In his lecture Dr Kariem presented a very informative analysis of how health policy was developed during the early days in the transition to democracy in South Africa, and his own role in that process. He gave the audience valuable historical insight into the politics of the period, acknowledging the individuals who contributed to the formulation of very important and basic health policy documents. He also referred to his own work during the days of HIV/AIDS 'denialism' in South Africa.

Professor David Sanders, nominator of Dr Kariem, read the following Citation to Dr Kariem:

Dr Saadiq Kariem is one of the first graduates of the Public Health Programme at UWC, obtaining a MPhil (later re-named MPH) in 1997. Saadiq graduated in medicine from UCT in 1992, obtained the Fellowship of the College of Public Health Medicine South Africa (FCPHM) in 2002 and Executive Masters in Business Administration (EMBA) from UCT in 2009.

In the period before and during his Masters studies, Saadiq spent several years working at community health centres in Crossroads and Khayelitsha as a medical officer, and during the transition period served on the Strategic Management Team of the Minister of Health in the Western Cape (1996), assisting with developing priority programmes for the restructured Department of Health in the Western Cape.

Saadiq has been centrally involved in the restructuring of health services in the country at local, provincial and national levels and has played a leadership role in policy formulation in the health sector, both as the ANC National Health Secretary from 1996 to 2006 as well as serving for seven years on the Council for Medical Schemes from 2001 to 2008, in the latter years as Deputy Chairperson.
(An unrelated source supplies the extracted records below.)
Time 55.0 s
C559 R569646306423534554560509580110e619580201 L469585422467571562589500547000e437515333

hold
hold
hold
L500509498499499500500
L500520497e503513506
His first senior position in government was as deputy director of the HIV/AIDS programme in the Western Cape (1997–2000) where he was responsible for, amongst others, implementing the first mother-to-child-transmission (MTCT) programme in South Africa despite high-level political opposition. This initiative, which has deservedly received much praise, inspired other provinces to later initiate similar programmes. Saadiq remains actively involved in community organisations and serves as the Chairperson of the National AIDS Convention of South Africa (NACOSA), an organisation focussed on building capacity amongst civil society organisations in the field of HIV/AIDS. NACOSA is the principal recipient of the Global Fund Grant to South Africa responsible for disbursing several million rand to community organisations and non-governmental organisations in South Africa.

Since 2010 Saadiq has been Chief Director: General Specialist and Emergency Services in the Western Cape Department of Health, responsible for regional hospitals, psychiatric hospitals, oral health services, emergency medical services, forensic pathology services as well as the Western Cape rehabilitation centre. During this time he has inter alia been instrumental in drafting the Interim Bilateral Agreements between the Western Cape Department of Health and the University of the Western Cape as well as between the Department of Health and the Cape Peninsula University of Technology. These agreements have now formalised the relationship between the Department of Health and these respective universities and have established governance and oversight mechanisms for ensuring the training and development of health professionals.

Dr Kariem has combined his clinical and public health training and skills with a dogged commitment to influencing politics and policy in health. His courage in initiating HIV/AIDS treatment at a time of ‘denialism’ played a critical role in influencing the evolution of this programme which is rightly hailed as one of South Africa’s great post-apartheid health successes. His role in this struggle is little known, having been attributed to others. For this alone, Dr Kariem is a worthy recipient of the Jakes Gerwel Award in Public Health.